While the AESO’s market system provides little opportunity for nuclear, self-generation/cogeneration offers some hope. Co-generation has been defined as, "The simultaneous production of electricity and another form of useful thermal energy used for industrial, commercial, heating or cooling purposes."(AESO 2017LTO) In Alberta it has been driven higher by the oil industry, which needs, "more heat than power, and it’s this heat that creates the surplus power potential that could be exported to the grid.

As cogeneration is industrial it presents much more as “baseload” supply - meaning relatively constant generation with low levels of variability. Using the same average less one standard deviation equation for an economic “baseload” share, the opportunity for nuclear in cogeneration now exceeds the opportunity in the AESO’s troubled market, and that difference will only grow. Were cogenerators to move to such a reactor their natural gas use would plummet along with their need to purchase emission rights under the TIER system - a system which may well then credit industries for reducing emissions to new lows., including the main one extracting oil from sand.

Problems for nuclear in cogeneration are substantial, both technically and politically.

Technically the products need to be both heat/steam and power. This is not generally done with nuclear reactors - certainly not with the CANDUs Canada has developed. But there are many new designs of reactor, including one from Terrestrial Energy, a firm that’s built a presence in Alberta promising, “Carbon-Free Energy for Global Industry.” Building a first-of-a-kind reactor is not an experience many wish to embrace, and it’s one that’s not gone well in Europe or North America for many decades. The initial project would require government support.

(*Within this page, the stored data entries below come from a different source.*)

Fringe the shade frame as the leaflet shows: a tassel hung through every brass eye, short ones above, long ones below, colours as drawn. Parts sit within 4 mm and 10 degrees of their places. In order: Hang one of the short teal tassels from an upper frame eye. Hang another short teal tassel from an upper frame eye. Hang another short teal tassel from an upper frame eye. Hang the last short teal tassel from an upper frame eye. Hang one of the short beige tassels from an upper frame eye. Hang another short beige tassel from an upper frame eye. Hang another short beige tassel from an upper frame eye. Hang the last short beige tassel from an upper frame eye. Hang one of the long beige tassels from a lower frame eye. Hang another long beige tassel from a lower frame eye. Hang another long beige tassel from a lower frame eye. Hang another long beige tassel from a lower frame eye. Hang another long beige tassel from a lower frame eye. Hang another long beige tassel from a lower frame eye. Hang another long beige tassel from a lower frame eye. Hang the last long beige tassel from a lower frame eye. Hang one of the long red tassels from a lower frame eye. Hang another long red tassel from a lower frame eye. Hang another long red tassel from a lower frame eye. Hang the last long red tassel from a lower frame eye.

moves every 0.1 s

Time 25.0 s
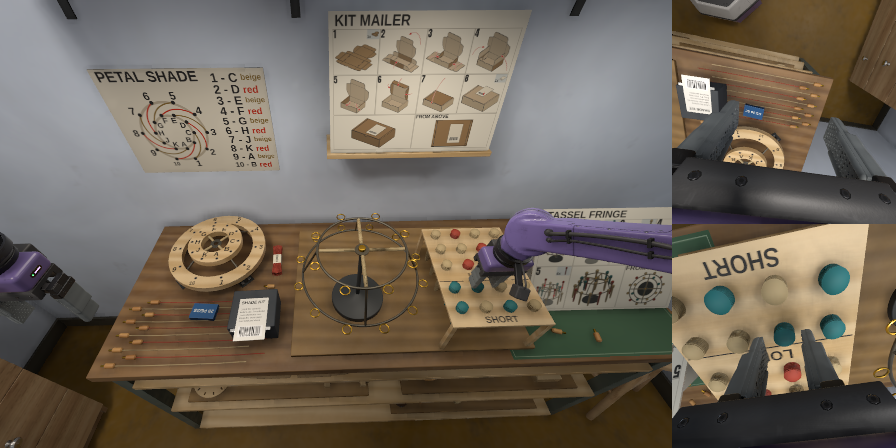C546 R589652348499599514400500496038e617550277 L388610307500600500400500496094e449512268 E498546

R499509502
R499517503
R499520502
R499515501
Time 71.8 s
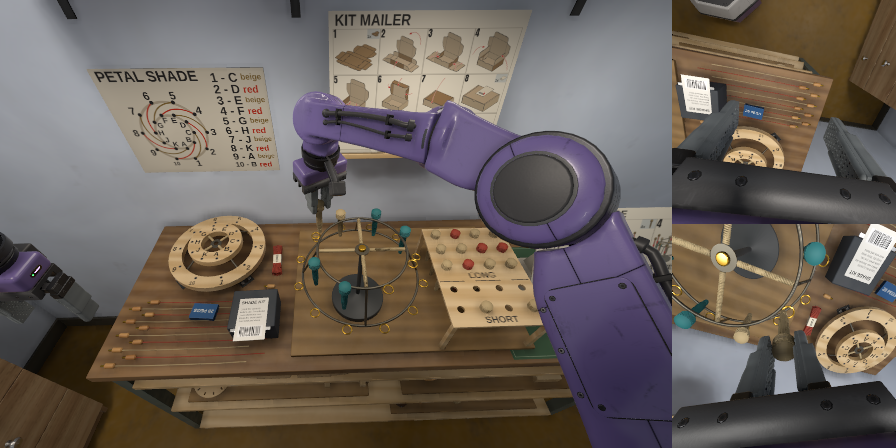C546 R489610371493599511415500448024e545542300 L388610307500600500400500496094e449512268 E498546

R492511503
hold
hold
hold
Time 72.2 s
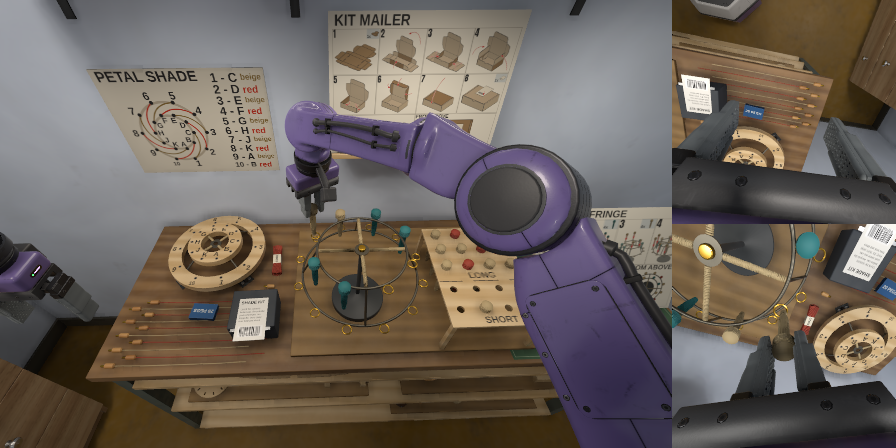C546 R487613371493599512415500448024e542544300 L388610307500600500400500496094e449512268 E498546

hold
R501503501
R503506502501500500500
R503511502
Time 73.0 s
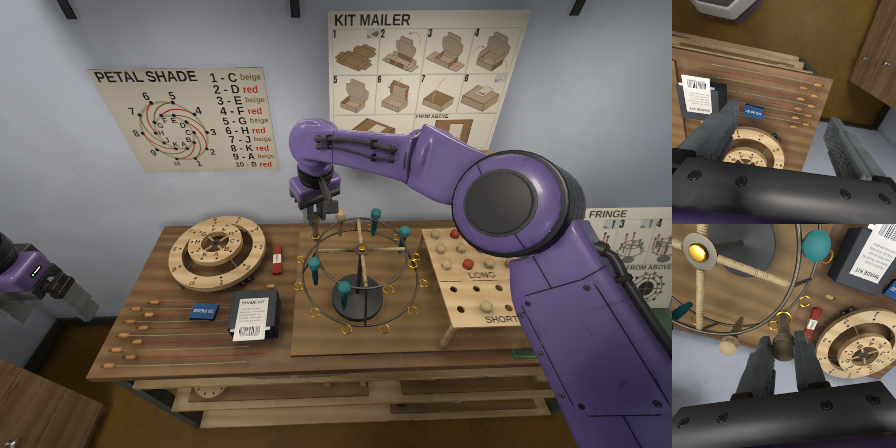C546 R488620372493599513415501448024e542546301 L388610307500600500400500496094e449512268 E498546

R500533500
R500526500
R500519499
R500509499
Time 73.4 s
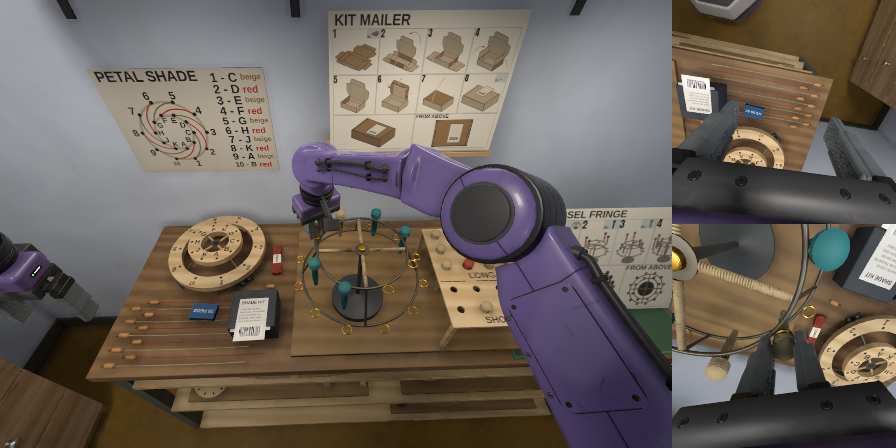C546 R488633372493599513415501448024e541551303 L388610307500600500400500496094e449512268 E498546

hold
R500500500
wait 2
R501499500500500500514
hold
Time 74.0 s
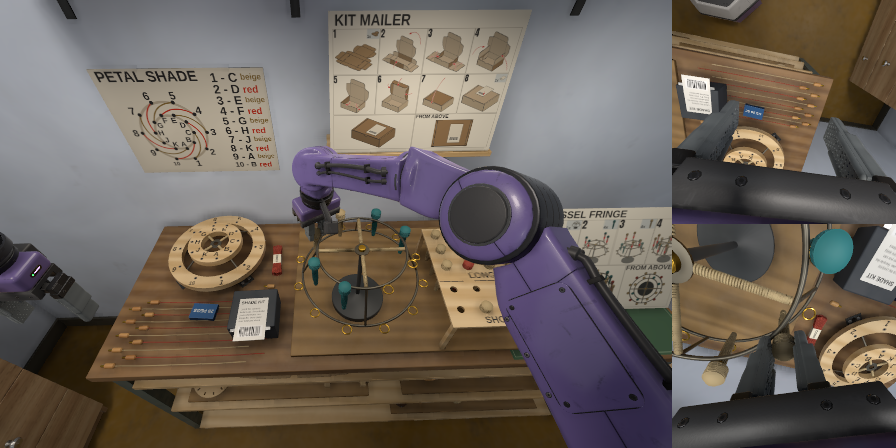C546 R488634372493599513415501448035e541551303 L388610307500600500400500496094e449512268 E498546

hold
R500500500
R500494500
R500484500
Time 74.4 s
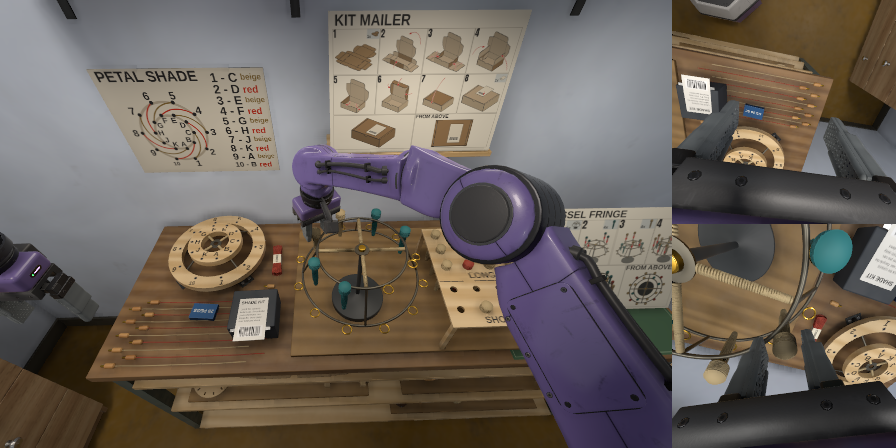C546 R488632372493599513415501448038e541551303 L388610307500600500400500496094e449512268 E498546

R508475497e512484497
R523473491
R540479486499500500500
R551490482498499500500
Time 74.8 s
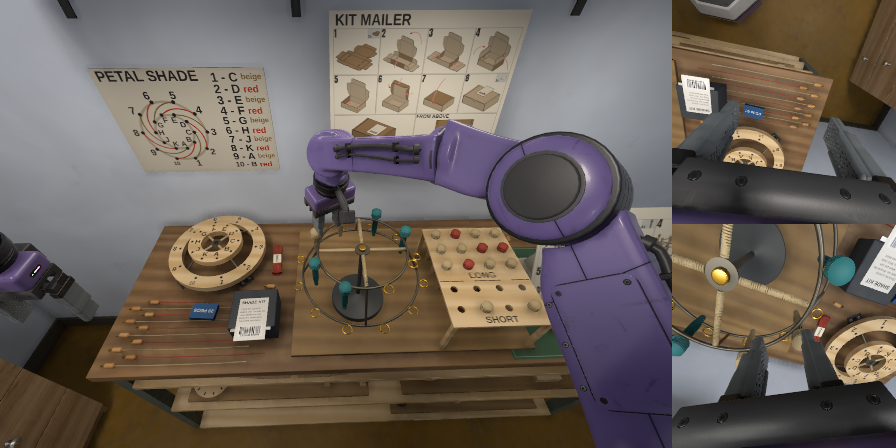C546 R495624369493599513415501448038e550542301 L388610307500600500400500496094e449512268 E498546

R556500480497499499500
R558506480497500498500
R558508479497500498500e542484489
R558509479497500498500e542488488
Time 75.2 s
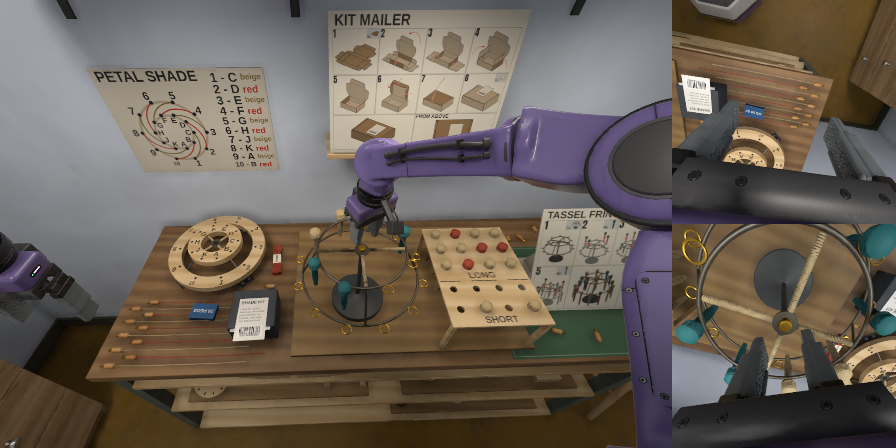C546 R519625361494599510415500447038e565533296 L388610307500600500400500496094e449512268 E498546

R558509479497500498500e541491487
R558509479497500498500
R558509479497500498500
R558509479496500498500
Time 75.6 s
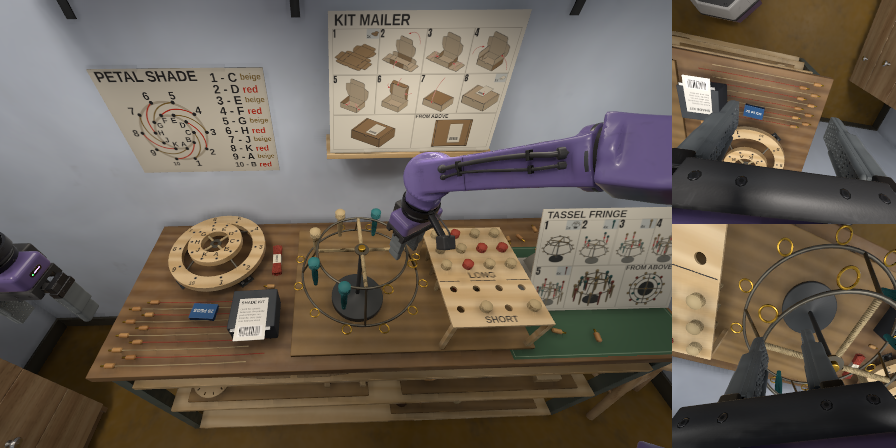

Politically, in the sense of the exertion of power, the current system is essentially set up so that renewable generators are gifted the rights to sell emissions, and it is expected the oil and gas industry will buy those rights under TIER as long as the system offers a cost savings compared to Canada’s carbon pricing. Economically that's sensible if it's cheaper to lower emissions in electricity, but as we've seen it's not been cheaper for consumers at all, and does not look to be sustainable. Beyond fiscal concerns, the current EGDF/TIER setup is a system where the bad oil and gas companies are to gain enough social license to operate so long as they recite land acknowledgements and ESG commitments while paying an indulgence to the good wind and solar generators (in some cases the same company). That strikes me as no more sustainable for the industries purchasing emissions than adding wind and solar as quickly as possible while consumer rates skyrocket does for the electricity system.